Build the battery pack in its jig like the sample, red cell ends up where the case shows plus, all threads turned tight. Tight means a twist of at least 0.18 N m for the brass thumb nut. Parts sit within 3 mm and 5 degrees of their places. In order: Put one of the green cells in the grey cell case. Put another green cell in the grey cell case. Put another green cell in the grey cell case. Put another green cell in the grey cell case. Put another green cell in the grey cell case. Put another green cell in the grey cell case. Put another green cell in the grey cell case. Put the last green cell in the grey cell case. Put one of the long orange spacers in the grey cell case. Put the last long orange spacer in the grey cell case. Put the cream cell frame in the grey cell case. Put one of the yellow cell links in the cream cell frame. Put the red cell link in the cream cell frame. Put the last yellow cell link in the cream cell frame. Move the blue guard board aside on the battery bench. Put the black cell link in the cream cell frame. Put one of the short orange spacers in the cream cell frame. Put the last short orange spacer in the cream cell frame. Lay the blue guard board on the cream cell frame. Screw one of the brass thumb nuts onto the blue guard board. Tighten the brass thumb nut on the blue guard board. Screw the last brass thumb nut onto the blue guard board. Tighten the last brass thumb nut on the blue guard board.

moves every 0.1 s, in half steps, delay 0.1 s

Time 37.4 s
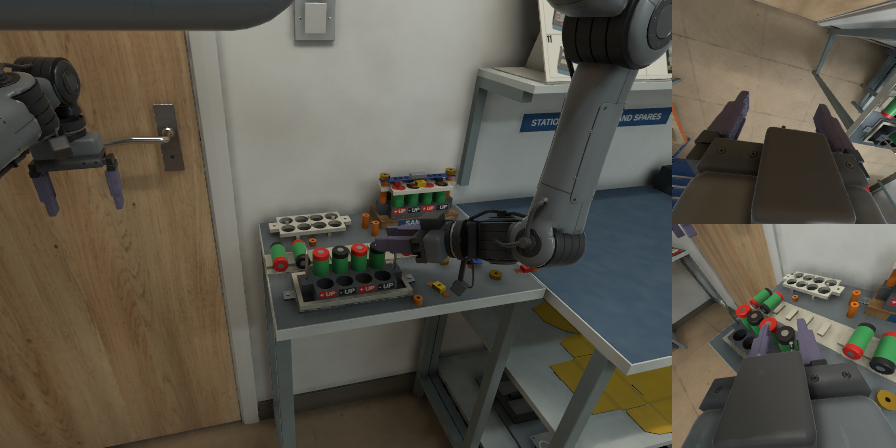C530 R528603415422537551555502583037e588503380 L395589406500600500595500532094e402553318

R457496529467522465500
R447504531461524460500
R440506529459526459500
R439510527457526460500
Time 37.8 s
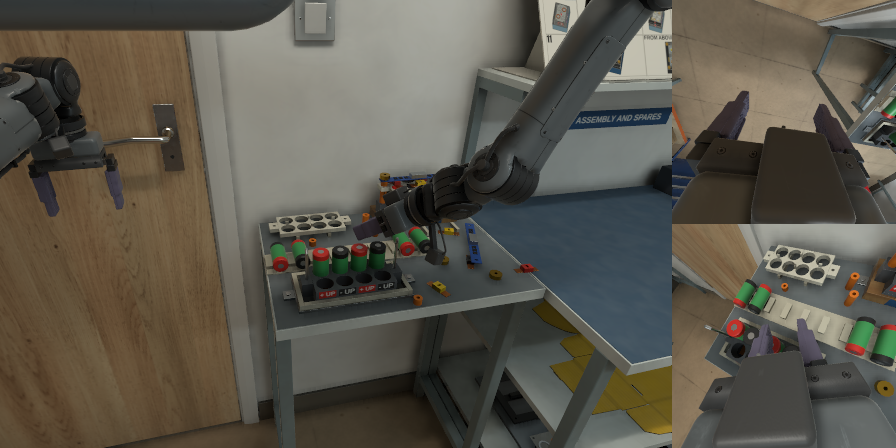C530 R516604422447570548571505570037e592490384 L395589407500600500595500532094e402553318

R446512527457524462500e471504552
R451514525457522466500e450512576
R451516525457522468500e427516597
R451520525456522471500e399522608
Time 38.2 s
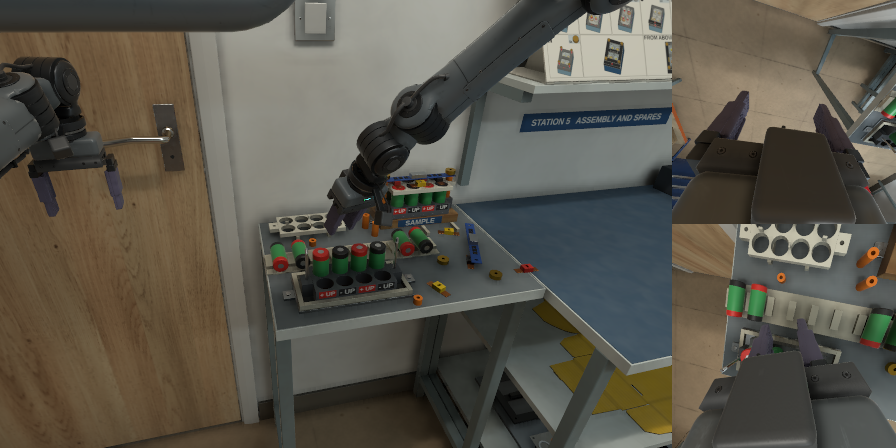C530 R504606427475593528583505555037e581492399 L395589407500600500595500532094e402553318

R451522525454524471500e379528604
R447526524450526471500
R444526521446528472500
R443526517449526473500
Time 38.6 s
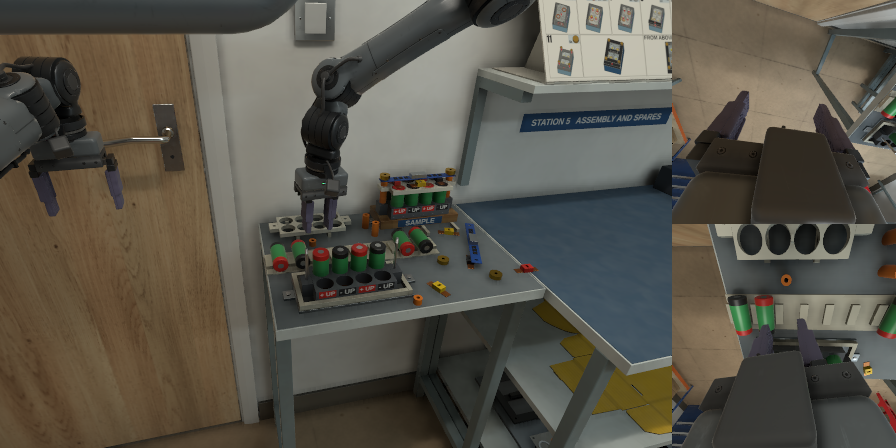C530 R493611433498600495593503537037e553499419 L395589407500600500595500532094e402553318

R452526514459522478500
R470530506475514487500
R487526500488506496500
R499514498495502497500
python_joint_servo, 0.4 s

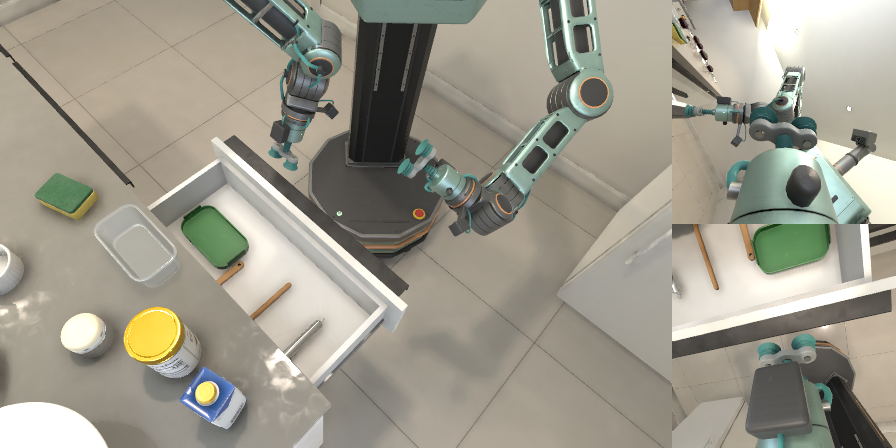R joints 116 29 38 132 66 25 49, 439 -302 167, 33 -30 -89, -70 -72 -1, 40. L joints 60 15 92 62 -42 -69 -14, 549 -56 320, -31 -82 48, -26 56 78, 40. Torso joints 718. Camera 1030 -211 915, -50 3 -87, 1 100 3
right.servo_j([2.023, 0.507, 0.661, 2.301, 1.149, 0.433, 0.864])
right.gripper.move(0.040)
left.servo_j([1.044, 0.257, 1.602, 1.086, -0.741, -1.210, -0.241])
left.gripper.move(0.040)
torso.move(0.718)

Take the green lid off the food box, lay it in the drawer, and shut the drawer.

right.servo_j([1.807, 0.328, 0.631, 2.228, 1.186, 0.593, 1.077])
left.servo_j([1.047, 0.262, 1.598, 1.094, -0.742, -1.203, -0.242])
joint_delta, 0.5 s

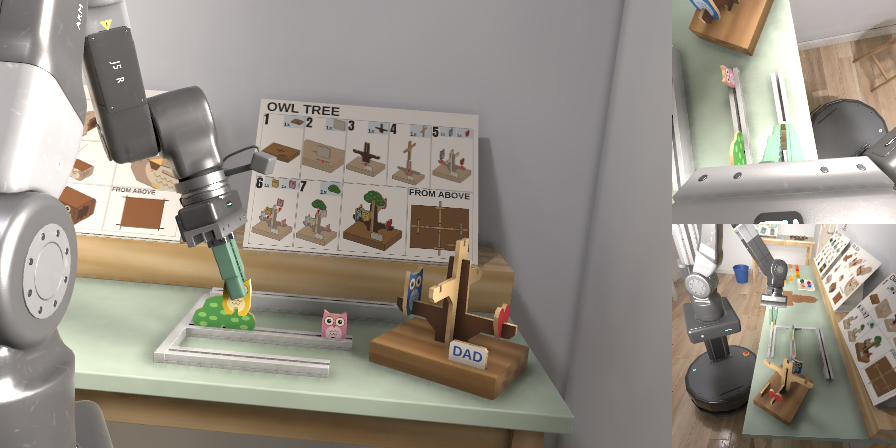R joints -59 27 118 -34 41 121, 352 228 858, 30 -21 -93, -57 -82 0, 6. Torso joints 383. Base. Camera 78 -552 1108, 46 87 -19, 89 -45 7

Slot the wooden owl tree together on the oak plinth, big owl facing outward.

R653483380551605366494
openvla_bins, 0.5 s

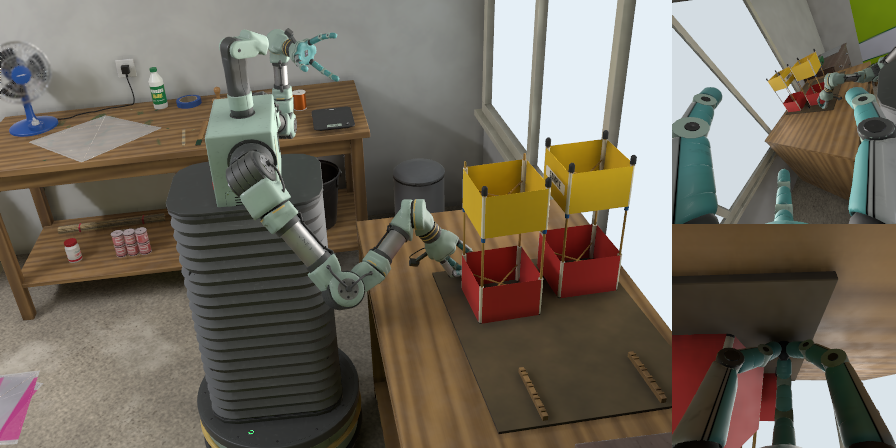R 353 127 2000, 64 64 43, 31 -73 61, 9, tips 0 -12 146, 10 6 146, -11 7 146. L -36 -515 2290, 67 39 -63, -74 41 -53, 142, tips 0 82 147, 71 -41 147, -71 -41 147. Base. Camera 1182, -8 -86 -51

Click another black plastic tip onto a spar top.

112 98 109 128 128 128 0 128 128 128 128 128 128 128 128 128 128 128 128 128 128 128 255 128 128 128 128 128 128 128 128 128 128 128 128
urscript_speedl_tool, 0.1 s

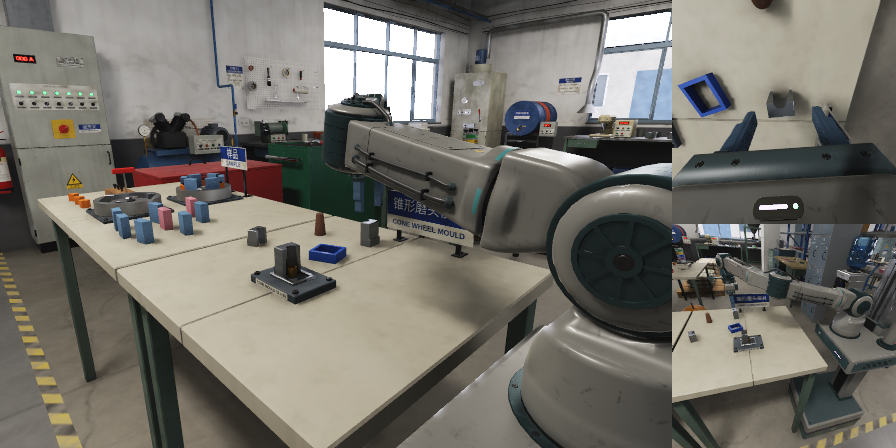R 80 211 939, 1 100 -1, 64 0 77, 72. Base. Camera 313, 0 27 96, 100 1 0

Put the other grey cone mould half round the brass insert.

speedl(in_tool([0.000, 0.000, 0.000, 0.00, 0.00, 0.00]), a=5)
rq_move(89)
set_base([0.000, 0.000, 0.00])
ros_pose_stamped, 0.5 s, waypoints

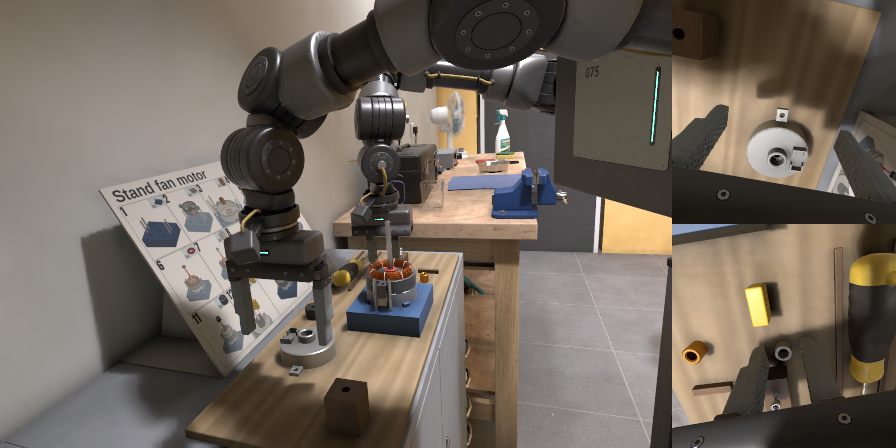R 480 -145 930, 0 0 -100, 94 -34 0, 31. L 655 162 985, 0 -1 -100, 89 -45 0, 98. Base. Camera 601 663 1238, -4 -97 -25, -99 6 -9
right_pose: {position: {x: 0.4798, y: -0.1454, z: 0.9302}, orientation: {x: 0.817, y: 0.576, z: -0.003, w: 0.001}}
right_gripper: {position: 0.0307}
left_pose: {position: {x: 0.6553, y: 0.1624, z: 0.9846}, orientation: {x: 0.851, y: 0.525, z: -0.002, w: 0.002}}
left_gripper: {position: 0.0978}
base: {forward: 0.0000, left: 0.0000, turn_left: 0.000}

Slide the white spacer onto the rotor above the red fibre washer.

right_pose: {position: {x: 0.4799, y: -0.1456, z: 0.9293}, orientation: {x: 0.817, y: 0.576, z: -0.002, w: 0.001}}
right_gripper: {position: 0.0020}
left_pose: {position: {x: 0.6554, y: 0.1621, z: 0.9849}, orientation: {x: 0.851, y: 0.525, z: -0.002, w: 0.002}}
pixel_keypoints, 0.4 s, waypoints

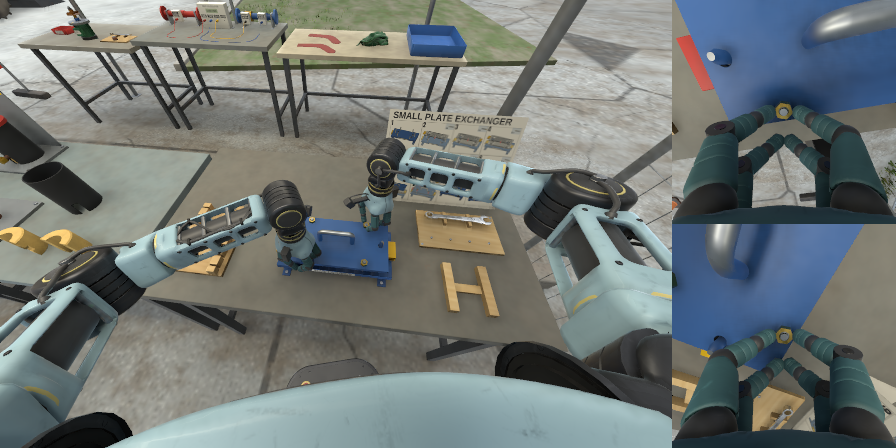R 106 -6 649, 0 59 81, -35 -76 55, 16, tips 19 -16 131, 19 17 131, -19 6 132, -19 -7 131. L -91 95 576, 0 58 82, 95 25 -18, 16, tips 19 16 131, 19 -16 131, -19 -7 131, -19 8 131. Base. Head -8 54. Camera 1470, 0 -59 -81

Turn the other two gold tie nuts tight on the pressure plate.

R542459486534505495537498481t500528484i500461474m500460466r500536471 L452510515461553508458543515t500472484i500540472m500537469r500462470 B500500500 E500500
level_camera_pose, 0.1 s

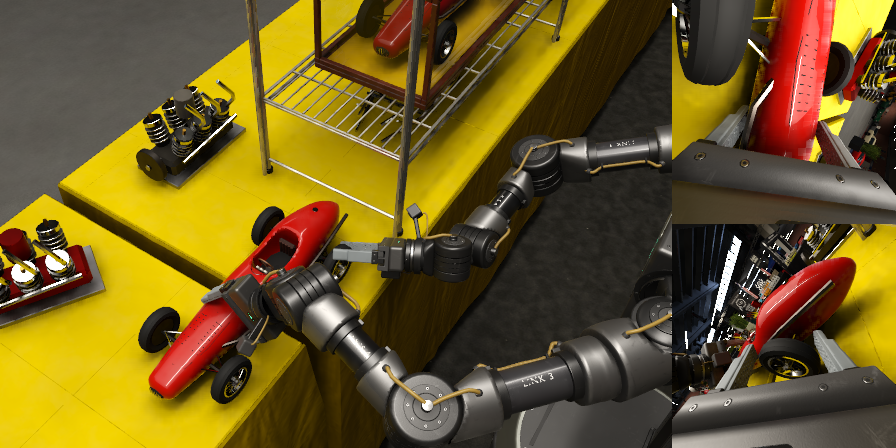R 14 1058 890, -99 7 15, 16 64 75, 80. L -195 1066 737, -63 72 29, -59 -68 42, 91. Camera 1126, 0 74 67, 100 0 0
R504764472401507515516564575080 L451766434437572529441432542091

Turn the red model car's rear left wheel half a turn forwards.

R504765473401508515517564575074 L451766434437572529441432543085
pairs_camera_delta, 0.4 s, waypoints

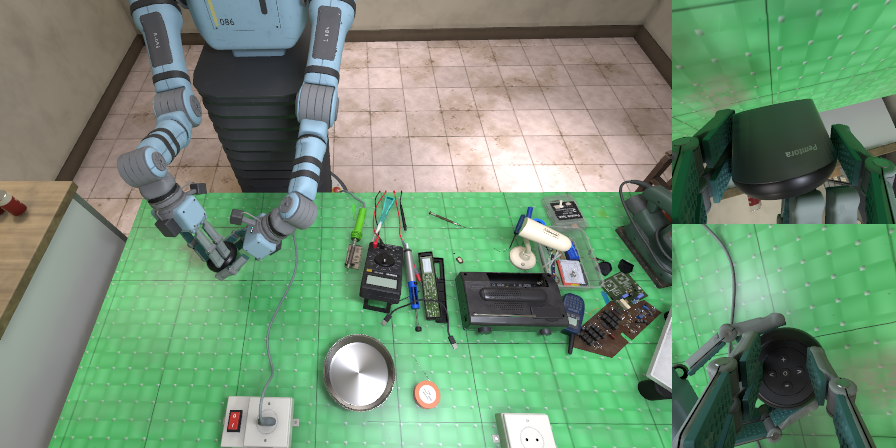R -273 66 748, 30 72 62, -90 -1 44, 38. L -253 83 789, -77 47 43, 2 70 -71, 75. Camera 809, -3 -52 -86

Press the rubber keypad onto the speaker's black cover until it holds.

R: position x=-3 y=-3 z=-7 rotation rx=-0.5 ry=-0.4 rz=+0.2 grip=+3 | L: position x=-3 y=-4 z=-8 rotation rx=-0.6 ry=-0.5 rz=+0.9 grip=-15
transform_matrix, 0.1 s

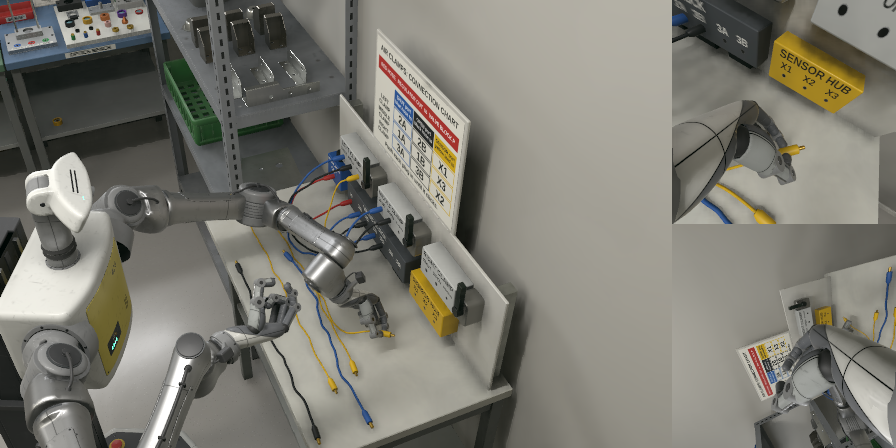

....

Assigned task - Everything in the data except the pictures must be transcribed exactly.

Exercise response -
Build the battery pack in its jig like the sample, red cell ends up where the case shows plus, all threads turned tight. Tight means a twist of at least 0.18 N m for the brass thumb nut. Parts sit within 3 mm and 5 degrees of their places. In order: Put one of the green cells in the grey cell case. Put another green cell in the grey cell case. Put another green cell in the grey cell case. Put another green cell in the grey cell case. Put another green cell in the grey cell case. Put another green cell in the grey cell case. Put another green cell in the grey cell case. Put the last green cell in the grey cell case. Put one of the long orange spacers in the grey cell case. Put the last long orange spacer in the grey cell case. Put the cream cell frame in the grey cell case. Put one of the yellow cell links in the cream cell frame. Put the red cell link in the cream cell frame. Put the last yellow cell link in the cream cell frame. Move the blue guard board aside on the battery bench. Put the black cell link in the cream cell frame. Put one of the short orange spacers in the cream cell frame. Put the last short orange spacer in the cream cell frame. Lay the blue guard board on the cream cell frame. Screw one of the brass thumb nuts onto the blue guard board. Tighten the brass thumb nut on the blue guard board. Screw the last brass thumb nut onto the blue guard board. Tighten the last brass thumb nut on the blue guard board.

moves every 0.1 s, in half steps, delay 0.1 s

Time 37.4 s
C530 R528603415422537551555502583037e588503380 L395589406500600500595500532094e402553318

R457496529467522465500
R447504531461524460500
R440506529459526459500
R439510527457526460500
Time 37.8 s
C530 R516604422447570548571505570037e592490384 L395589407500600500595500532094e402553318

R446512527457524462500e471504552
R451514525457522466500e450512576
R451516525457522468500e427516597
R451520525456522471500e399522608
Time 38.2 s
C530 R504606427475593528583505555037e581492399 L395589407500600500595500532094e402553318

R451522525454524471500e379528604
R447526524450526471500
R444526521446528472500
R443526517449526473500
Time 38.6 s
C530 R493611433498600495593503537037e553499419 L395589407500600500595500532094e402553318

R452526514459522478500
R470530506475514487500
R487526500488506496500
R499514498495502497500
python_joint_servo, 0.4 s

R joints 116 29 38 132 66 25 49, 439 -302 167, 33 -30 -89, -70 -72 -1, 40. L joints 60 15 92 62 -42 -69 -14, 549 -56 320, -31 -82 48, -26 56 78, 40. Torso joints 718. Camera 1030 -211 915, -50 3 -87, 1 100 3
right.servo_j([2.023, 0.507, 0.661, 2.301, 1.149, 0.433, 0.864])
right.gripper.move(0.040)
left.servo_j([1.044, 0.257, 1.602, 1.086, -0.741, -1.210, -0.241])
left.gripper.move(0.040)
torso.move(0.718)

Take the green lid off the food box, lay it in the drawer, and shut the drawer.

right.servo_j([1.807, 0.328, 0.631, 2.228, 1.186, 0.593, 1.077])
left.servo_j([1.047, 0.262, 1.598, 1.094, -0.742, -1.203, -0.242])
joint_delta, 0.5 s

R joints -59 27 118 -34 41 121, 352 228 858, 30 -21 -93, -57 -82 0, 6. Torso joints 383. Base. Camera 78 -552 1108, 46 87 -19, 89 -45 7

Slot the wooden owl tree together on the oak plinth, big owl facing outward.

R653483380551605366494
openvla_bins, 0.5 s

R 353 127 2000, 64 64 43, 31 -73 61, 9, tips 0 -12 146, 10 6 146, -11 7 146. L -36 -515 2290, 67 39 -63, -74 41 -53, 142, tips 0 82 147, 71 -41 147, -71 -41 147. Base. Camera 1182, -8 -86 -51

Click another black plastic tip onto a spar top.

112 98 109 128 128 128 0 128 128 128 128 128 128 128 128 128 128 128 128 128 128 128 255 128 128 128 128 128 128 128 128 128 128 128 128
urscript_speedl_tool, 0.1 s

R 80 211 939, 1 100 -1, 64 0 77, 72. Base. Camera 313, 0 27 96, 100 1 0

Put the other grey cone mould half round the brass insert.

speedl(in_tool([0.000, 0.000, 0.000, 0.00, 0.00, 0.00]), a=5)
rq_move(89)
set_base([0.000, 0.000, 0.00])
ros_pose_stamped, 0.5 s, waypoints

R 480 -145 930, 0 0 -100, 94 -34 0, 31. L 655 162 985, 0 -1 -100, 89 -45 0, 98. Base. Camera 601 663 1238, -4 -97 -25, -99 6 -9
right_pose: {position: {x: 0.4798, y: -0.1454, z: 0.9302}, orientation: {x: 0.817, y: 0.576, z: -0.003, w: 0.001}}
right_gripper: {position: 0.0307}
left_pose: {position: {x: 0.6553, y: 0.1624, z: 0.9846}, orientation: {x: 0.851, y: 0.525, z: -0.002, w: 0.002}}
left_gripper: {position: 0.0978}
base: {forward: 0.0000, left: 0.0000, turn_left: 0.000}

Slide the white spacer onto the rotor above the red fibre washer.

right_pose: {position: {x: 0.4799, y: -0.1456, z: 0.9293}, orientation: {x: 0.817, y: 0.576, z: -0.002, w: 0.001}}
right_gripper: {position: 0.0020}
left_pose: {position: {x: 0.6554, y: 0.1621, z: 0.9849}, orientation: {x: 0.851, y: 0.525, z: -0.002, w: 0.002}}
pixel_keypoints, 0.4 s, waypoints

R 106 -6 649, 0 59 81, -35 -76 55, 16, tips 19 -16 131, 19 17 131, -19 6 132, -19 -7 131. L -91 95 576, 0 58 82, 95 25 -18, 16, tips 19 16 131, 19 -16 131, -19 -7 131, -19 8 131. Base. Head -8 54. Camera 1470, 0 -59 -81

Turn the other two gold tie nuts tight on the pressure plate.

R542459486534505495537498481t500528484i500461474m500460466r500536471 L452510515461553508458543515t500472484i500540472m500537469r500462470 B500500500 E500500
level_camera_pose, 0.1 s

R 14 1058 890, -99 7 15, 16 64 75, 80. L -195 1066 737, -63 72 29, -59 -68 42, 91. Camera 1126, 0 74 67, 100 0 0
R504764472401507515516564575080 L451766434437572529441432542091

Turn the red model car's rear left wheel half a turn forwards.

R504765473401508515517564575074 L451766434437572529441432543085
pairs_camera_delta, 0.4 s, waypoints

R -273 66 748, 30 72 62, -90 -1 44, 38. L -253 83 789, -77 47 43, 2 70 -71, 75. Camera 809, -3 -52 -86

Press the rubber keypad onto the speaker's black cover until it holds.

R: position x=-3 y=-3 z=-7 rotation rx=-0.5 ry=-0.4 rz=+0.2 grip=+3 | L: position x=-3 y=-4 z=-8 rotation rx=-0.6 ry=-0.5 rz=+0.9 grip=-15
transform_matrix, 0.1 s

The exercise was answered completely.